Odent é pai de três e avô de três netos e faz perguntas desconfortáveis e filosóficas porém necessárias - sobre o que fazemos como espécie e como isso influencia a nós como indivíduos.
"Nos séculos anteriores as mulheres que eram capazes de parir tinham muitas crianças. Mulheres que não era, morriam no parto. Isso é um fato," ele diz. "Graças aos milagres da medicina moderna e da ciência reprodutiva, a maioria das mulheres que querem ter dois bebês, conseguem tê-los. Similarmente, mulheres que em outras épocas poderiam ter muitos filhos agora param em dois; isso é ótimo para as mulheres mas claro que tem um impacto geral." O impacto não é singular; bebês nascidos por via cirúrgica em um ambiente estéril ao invés de um canal de parto rico em micróbios, não tem a mesma oportunidade de desenvolver resistência às doenças.

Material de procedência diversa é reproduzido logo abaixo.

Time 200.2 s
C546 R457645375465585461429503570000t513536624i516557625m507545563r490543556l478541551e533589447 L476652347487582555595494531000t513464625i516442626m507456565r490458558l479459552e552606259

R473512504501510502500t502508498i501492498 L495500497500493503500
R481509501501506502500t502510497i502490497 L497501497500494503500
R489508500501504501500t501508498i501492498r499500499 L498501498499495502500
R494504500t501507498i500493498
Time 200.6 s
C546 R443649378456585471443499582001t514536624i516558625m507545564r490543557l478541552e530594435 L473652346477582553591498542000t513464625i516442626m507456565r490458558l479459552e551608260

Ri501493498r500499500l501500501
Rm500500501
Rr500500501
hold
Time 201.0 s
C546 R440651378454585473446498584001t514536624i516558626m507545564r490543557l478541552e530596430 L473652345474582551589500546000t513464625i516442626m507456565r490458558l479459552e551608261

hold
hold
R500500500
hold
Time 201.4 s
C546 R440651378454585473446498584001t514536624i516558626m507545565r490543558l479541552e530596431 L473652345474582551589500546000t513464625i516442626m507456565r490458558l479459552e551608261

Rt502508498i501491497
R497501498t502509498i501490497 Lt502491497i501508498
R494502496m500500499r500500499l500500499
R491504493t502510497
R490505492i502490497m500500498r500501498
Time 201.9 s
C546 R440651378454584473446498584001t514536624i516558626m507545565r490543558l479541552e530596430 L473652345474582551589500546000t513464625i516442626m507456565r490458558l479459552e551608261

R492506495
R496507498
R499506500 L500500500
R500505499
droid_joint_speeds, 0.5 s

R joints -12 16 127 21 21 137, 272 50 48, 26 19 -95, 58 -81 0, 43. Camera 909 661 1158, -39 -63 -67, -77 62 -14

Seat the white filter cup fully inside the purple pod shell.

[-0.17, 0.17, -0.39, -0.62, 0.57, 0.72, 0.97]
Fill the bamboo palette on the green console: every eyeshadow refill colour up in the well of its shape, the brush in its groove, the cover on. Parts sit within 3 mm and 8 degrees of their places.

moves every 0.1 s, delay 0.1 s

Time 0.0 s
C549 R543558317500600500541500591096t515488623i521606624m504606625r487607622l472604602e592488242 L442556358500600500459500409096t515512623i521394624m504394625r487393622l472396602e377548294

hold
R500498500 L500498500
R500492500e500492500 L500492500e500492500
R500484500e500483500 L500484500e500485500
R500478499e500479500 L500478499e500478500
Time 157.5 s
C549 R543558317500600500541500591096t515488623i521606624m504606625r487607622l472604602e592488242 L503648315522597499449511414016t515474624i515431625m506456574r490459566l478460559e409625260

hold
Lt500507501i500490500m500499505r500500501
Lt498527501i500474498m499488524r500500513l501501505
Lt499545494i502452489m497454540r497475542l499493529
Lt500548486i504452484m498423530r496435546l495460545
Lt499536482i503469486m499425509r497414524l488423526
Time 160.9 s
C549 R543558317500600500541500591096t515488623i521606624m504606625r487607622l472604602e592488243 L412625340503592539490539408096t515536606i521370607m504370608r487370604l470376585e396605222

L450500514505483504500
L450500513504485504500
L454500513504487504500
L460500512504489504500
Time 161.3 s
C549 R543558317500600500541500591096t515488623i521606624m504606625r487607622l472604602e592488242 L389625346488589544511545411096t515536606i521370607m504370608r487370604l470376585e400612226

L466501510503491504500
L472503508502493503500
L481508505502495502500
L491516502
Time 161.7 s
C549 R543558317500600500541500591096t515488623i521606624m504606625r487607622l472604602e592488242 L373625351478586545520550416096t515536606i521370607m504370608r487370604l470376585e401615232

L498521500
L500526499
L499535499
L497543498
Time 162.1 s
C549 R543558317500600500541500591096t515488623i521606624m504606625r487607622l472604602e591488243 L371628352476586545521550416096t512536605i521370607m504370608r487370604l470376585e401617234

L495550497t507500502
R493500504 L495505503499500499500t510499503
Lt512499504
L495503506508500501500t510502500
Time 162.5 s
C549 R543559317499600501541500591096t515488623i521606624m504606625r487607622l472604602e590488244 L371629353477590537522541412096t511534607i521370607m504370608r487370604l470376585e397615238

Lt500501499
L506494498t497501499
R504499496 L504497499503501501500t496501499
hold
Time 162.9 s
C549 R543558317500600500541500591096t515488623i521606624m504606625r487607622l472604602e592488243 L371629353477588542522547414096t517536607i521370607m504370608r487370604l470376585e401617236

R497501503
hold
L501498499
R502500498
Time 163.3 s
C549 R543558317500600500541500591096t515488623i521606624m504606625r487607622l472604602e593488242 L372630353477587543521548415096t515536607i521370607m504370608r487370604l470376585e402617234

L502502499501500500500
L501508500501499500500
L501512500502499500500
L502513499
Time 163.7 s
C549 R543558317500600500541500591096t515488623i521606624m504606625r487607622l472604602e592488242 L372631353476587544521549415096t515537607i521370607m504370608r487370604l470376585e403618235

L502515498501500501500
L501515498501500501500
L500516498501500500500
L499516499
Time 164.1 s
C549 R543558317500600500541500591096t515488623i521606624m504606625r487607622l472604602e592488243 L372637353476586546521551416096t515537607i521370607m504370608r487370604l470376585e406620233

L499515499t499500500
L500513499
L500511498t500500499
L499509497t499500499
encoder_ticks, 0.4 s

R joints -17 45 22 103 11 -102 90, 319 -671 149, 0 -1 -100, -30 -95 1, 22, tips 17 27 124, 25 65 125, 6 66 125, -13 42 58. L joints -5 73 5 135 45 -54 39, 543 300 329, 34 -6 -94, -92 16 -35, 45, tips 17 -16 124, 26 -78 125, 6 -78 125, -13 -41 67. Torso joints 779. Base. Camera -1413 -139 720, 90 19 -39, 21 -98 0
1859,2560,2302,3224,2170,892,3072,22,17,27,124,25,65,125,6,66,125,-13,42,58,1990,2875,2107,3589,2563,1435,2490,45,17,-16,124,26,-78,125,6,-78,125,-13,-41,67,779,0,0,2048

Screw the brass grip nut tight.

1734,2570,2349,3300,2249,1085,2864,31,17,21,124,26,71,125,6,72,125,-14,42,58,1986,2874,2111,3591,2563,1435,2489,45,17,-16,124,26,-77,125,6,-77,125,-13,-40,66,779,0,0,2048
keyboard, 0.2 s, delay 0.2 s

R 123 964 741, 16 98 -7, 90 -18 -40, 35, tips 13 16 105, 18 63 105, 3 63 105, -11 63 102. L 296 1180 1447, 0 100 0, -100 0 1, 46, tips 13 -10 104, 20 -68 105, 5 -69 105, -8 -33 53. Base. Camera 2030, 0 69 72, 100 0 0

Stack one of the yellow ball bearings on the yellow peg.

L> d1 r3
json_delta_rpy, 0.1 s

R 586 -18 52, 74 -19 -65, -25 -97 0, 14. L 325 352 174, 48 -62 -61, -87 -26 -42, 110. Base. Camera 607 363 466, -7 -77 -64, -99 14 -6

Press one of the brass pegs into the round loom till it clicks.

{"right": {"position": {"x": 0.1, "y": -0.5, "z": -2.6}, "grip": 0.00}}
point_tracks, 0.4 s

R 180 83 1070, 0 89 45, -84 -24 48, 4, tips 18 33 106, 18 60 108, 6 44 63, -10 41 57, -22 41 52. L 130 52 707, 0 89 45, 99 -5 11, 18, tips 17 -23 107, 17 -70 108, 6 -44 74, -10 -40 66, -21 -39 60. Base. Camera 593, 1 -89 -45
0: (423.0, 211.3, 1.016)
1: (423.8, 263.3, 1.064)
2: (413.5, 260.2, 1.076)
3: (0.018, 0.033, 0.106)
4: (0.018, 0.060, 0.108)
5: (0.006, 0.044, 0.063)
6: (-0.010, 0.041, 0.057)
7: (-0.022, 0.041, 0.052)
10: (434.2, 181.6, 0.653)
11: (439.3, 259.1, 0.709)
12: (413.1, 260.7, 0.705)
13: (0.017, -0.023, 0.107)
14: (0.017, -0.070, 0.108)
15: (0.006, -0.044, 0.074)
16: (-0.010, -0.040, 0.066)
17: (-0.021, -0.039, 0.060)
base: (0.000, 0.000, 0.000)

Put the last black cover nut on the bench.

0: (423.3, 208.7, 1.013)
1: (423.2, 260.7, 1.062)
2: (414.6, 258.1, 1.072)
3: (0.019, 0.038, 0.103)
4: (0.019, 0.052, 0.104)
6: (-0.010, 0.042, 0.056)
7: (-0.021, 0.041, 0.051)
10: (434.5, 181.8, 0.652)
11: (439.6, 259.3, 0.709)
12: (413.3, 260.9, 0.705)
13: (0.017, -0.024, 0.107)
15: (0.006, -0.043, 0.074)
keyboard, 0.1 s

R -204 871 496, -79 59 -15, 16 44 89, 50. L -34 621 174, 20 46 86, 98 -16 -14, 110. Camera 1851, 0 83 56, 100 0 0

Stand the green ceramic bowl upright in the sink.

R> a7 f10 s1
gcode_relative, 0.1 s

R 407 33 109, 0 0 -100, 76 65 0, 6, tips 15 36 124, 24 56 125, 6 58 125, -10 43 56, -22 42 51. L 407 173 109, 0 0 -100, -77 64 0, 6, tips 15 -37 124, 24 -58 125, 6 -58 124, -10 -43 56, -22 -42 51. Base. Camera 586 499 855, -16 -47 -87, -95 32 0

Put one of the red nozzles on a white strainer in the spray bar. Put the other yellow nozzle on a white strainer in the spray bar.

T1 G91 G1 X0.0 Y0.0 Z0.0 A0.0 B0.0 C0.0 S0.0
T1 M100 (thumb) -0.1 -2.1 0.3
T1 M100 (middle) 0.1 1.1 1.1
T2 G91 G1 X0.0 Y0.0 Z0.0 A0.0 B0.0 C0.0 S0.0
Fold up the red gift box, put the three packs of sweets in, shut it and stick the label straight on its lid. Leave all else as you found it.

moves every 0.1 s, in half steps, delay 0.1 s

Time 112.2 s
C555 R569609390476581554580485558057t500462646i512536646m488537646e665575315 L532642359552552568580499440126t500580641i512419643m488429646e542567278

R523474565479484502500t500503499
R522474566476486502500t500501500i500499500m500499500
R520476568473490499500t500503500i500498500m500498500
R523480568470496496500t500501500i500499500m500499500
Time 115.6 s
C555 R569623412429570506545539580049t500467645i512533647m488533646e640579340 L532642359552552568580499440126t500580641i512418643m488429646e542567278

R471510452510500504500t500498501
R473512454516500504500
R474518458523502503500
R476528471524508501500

Bebês nascidos por cesariana tem cinco vezes mais chances de sofrerem alergias.
Mães que tiveram cesarianas ou que foram induzidas por drogas que imitam a ocitocina, o hormônio do amor que induzem sexo, amor, vínculo e a amamentação, não produzem a delas próprias, o que causa um efeito devastador na maneira que elas se vinculam às suas crias e às respostas dos bebês. Odent também acredita que exista uma relação entre o aumento de cesarianas e o aumento das taxas de autismo; pessoas autistas produzem menos do hormônio em questão.
"Meus livros não são para mulheres grávidas," diz Odent. "O tempo delas e muito precioso; elas deveriam estar apreciando a lua, cantando para o bebê e contemplando."
Ele expressa esse sentimento com tanta certeza que serve de lembrete que na França, ser filósofo é um trabalho real.
[...]
"As pessoas não são geneticamente programadas para pensar a longo prazo," diz Odent. "Quando uma mulher fala sobre esse assunto ela foca no próprio corpo, no próprio bebê. Estou falando de evolução humana e as pessoas preferem não olhar tanto pra frente."
Olhando o panorama geral os fatos parecem sustentar o que o obstetra diz - estudos mostram que mulheres que pariram entre 2002 e 2008 demoraram cerca de duas horas e meia a mais durante a primeira etapa do trabalho de parto do que aquelas que pariram entre 1959 e 1966.
Na Inglaterra em 2013-14, 26,2% dos partos eram por cesariana - o dobro da taxa registrada em 1990 - e 25% dos partos foram induzidos por substâncias como a ocitocina sintética.
A ocitocina natural, acredita Odent, permite que a mãe o bebê criem um vínculo muito forte nos dias seguintes ao parto.
Como há evidências de que esse primeiro vínculo permanece por todos os futuros relacionamentos, há um argumento que a humanidade altere isso criando um risco próprio.
Ao nosso redor, ele diz, temos evidências de que como sociedade estamos em perigo de perder o que ele chama de "a capacidade de amar". Pelo processo de evolução nossos sistemas de ocitocina começarão a falhar? E se sim, então o que faremos?
Se estamos cientes disso ou não, precisamos de pessoas que pensem e continuem fazendo perguntar desconfortáveis para o nosso próprio bem. O futuro da humanidade, não só das parteiras, poderiam literalmente estar nessas respostas.